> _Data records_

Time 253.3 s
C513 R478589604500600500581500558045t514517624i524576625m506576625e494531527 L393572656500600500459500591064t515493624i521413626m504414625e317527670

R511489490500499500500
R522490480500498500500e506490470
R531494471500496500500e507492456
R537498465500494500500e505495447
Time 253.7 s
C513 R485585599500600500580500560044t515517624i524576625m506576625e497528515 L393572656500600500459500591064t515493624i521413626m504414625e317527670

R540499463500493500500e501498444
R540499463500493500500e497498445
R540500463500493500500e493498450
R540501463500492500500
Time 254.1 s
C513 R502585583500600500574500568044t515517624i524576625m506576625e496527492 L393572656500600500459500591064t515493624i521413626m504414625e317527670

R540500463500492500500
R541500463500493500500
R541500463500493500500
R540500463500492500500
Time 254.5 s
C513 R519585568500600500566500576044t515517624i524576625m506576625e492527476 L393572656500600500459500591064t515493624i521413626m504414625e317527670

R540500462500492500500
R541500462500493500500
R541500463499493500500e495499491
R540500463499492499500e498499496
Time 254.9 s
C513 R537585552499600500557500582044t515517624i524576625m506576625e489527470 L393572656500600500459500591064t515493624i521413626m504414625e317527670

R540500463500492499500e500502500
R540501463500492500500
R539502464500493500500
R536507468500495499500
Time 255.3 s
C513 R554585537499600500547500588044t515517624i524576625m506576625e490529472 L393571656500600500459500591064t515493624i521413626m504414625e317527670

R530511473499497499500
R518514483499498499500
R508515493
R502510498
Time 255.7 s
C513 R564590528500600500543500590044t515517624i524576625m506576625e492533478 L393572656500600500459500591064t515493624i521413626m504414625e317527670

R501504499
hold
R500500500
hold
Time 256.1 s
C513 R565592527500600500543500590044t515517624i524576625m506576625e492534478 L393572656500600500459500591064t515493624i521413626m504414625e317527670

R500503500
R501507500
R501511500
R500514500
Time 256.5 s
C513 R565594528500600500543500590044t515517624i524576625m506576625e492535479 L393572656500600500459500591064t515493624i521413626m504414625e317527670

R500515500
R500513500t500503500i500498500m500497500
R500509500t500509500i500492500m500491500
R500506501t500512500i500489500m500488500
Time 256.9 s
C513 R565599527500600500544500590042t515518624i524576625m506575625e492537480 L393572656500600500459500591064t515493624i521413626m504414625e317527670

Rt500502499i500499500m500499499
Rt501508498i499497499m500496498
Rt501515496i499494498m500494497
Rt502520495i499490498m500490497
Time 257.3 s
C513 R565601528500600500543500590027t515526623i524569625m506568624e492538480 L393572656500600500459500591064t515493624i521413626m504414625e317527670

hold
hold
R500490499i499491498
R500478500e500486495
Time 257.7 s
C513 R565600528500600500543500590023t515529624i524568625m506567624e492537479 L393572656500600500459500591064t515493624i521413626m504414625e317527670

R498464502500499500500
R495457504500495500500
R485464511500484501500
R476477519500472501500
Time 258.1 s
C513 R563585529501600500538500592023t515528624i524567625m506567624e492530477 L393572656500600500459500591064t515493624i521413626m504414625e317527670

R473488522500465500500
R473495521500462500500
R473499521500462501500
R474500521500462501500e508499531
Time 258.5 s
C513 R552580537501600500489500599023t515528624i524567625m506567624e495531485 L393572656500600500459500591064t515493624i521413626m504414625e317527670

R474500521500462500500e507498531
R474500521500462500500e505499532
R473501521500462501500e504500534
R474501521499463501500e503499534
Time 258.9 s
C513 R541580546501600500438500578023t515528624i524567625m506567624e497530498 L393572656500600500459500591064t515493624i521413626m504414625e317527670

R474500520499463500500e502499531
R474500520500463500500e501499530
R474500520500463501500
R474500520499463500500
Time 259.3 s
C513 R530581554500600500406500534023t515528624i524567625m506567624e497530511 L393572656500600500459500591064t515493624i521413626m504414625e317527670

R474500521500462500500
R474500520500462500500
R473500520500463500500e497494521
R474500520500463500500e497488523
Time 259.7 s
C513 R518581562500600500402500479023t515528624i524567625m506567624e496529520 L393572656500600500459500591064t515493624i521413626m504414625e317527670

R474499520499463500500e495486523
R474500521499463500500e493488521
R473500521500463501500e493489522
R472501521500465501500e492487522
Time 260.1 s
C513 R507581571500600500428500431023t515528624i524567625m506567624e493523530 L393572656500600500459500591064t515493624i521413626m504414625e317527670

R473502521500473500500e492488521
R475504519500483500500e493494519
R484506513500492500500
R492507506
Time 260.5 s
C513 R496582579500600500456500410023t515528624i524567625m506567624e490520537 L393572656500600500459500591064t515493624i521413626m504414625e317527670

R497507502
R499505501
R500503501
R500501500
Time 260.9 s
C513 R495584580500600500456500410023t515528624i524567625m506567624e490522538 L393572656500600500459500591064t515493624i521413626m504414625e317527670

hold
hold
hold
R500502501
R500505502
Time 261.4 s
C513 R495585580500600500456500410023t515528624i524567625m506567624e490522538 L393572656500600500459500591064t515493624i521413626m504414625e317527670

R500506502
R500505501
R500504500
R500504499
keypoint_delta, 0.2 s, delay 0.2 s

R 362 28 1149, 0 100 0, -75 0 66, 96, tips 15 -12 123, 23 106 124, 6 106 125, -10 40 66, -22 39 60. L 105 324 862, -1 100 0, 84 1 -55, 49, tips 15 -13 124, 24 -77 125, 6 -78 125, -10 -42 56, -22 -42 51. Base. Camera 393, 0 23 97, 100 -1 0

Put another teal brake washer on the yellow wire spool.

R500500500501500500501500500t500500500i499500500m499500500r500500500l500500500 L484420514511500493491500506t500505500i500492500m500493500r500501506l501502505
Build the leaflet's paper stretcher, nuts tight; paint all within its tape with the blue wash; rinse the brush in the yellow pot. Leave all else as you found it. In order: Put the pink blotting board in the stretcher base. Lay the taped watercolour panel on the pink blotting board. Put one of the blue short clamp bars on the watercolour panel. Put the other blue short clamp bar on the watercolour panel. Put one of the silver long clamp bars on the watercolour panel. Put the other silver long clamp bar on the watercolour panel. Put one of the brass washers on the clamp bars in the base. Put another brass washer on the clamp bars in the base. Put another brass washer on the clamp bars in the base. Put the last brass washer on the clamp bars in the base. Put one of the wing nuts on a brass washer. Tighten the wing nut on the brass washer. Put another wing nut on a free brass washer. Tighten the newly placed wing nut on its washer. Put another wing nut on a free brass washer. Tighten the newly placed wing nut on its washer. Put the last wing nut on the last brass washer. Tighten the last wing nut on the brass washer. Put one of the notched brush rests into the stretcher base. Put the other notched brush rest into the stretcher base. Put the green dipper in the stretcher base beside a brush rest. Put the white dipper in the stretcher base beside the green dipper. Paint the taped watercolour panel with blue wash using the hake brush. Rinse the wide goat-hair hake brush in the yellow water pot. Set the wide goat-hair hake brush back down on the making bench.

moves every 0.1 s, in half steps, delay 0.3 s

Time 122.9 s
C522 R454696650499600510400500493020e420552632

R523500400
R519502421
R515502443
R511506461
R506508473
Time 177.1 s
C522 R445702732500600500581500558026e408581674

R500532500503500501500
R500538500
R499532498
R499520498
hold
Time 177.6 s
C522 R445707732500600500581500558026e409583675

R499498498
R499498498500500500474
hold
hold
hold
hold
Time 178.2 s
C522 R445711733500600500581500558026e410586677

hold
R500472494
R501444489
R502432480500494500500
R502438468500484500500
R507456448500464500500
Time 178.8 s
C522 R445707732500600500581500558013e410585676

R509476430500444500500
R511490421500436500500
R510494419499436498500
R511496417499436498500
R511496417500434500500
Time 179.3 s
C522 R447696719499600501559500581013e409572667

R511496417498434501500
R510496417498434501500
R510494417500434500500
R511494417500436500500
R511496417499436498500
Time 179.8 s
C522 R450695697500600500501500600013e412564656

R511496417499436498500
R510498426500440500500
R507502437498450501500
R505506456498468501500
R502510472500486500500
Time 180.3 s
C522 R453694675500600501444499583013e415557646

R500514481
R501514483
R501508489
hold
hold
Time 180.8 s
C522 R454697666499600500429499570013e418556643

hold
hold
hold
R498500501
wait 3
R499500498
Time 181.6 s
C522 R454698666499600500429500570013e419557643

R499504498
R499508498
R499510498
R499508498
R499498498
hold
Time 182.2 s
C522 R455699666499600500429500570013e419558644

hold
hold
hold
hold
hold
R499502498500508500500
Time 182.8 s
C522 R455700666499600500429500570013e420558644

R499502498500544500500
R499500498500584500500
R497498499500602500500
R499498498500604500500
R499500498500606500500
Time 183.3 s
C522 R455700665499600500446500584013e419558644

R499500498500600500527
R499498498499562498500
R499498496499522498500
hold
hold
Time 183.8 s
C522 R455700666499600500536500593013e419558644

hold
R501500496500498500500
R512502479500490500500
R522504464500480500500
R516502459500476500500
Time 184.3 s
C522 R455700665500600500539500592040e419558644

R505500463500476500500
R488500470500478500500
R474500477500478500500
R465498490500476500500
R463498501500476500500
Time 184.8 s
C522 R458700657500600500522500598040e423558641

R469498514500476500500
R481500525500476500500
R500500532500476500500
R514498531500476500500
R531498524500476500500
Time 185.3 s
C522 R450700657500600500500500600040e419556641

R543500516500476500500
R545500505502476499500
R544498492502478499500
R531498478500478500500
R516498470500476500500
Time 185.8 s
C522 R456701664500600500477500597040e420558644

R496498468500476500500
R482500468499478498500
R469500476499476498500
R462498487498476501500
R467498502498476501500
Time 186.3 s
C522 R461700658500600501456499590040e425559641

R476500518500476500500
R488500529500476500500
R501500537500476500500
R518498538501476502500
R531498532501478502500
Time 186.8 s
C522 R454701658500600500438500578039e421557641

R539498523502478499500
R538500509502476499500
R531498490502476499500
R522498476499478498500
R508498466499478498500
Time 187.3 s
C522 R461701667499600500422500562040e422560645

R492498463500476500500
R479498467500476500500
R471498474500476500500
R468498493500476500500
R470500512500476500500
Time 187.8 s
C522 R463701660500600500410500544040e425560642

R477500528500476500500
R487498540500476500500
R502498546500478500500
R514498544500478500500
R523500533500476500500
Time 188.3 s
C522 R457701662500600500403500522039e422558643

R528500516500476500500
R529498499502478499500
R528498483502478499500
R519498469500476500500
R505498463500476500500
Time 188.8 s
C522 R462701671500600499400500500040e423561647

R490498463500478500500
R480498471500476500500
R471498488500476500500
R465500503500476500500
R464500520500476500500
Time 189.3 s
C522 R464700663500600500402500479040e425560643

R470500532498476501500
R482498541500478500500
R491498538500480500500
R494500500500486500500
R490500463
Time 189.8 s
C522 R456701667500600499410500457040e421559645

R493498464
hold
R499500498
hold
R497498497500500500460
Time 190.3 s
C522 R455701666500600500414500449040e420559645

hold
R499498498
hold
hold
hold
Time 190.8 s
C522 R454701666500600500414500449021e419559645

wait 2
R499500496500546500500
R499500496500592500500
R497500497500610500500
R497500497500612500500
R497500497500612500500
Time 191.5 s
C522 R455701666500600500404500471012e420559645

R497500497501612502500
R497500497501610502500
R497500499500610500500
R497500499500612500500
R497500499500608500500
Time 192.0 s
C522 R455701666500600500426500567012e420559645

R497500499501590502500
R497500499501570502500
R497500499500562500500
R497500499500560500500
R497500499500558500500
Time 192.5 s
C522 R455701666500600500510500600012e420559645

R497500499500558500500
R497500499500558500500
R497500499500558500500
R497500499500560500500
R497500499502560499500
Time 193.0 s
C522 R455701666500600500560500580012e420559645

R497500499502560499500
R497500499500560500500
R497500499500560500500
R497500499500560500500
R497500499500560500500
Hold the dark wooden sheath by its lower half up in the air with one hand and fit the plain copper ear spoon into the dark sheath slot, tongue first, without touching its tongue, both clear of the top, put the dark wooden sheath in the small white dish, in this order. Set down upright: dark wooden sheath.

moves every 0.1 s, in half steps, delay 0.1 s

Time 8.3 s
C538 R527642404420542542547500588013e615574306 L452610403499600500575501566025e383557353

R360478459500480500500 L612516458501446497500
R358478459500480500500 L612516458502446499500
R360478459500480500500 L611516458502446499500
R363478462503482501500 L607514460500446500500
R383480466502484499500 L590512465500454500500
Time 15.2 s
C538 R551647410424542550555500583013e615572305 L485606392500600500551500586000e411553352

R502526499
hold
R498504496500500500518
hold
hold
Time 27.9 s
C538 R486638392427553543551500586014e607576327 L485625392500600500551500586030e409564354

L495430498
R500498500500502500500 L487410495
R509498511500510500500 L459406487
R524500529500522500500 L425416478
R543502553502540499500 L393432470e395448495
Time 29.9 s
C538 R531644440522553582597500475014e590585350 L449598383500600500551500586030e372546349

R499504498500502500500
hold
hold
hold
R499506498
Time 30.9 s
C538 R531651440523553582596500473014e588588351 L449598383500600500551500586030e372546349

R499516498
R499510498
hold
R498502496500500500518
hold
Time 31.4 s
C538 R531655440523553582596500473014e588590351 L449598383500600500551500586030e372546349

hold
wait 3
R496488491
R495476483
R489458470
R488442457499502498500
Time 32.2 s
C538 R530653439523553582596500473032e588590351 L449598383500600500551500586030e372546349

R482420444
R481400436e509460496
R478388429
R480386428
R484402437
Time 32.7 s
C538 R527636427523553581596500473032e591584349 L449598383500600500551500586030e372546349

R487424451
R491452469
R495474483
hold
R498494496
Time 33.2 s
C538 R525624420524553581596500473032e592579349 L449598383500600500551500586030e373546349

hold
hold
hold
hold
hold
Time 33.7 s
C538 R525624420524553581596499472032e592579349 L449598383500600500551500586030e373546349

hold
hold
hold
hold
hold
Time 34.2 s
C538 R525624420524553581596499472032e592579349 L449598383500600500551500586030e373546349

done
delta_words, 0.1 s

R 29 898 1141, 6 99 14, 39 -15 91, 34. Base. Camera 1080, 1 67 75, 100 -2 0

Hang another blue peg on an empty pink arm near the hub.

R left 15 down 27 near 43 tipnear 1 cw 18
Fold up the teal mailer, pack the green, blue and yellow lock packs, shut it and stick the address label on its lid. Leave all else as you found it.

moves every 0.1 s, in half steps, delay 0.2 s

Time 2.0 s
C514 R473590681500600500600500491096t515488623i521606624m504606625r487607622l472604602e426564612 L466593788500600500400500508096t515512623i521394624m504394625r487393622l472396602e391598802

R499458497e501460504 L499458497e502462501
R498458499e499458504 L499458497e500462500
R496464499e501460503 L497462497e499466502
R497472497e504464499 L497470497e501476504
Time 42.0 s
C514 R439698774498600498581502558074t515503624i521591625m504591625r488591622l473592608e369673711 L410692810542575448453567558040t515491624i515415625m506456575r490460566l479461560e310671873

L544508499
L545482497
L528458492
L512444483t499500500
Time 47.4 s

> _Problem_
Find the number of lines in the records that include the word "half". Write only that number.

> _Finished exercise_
4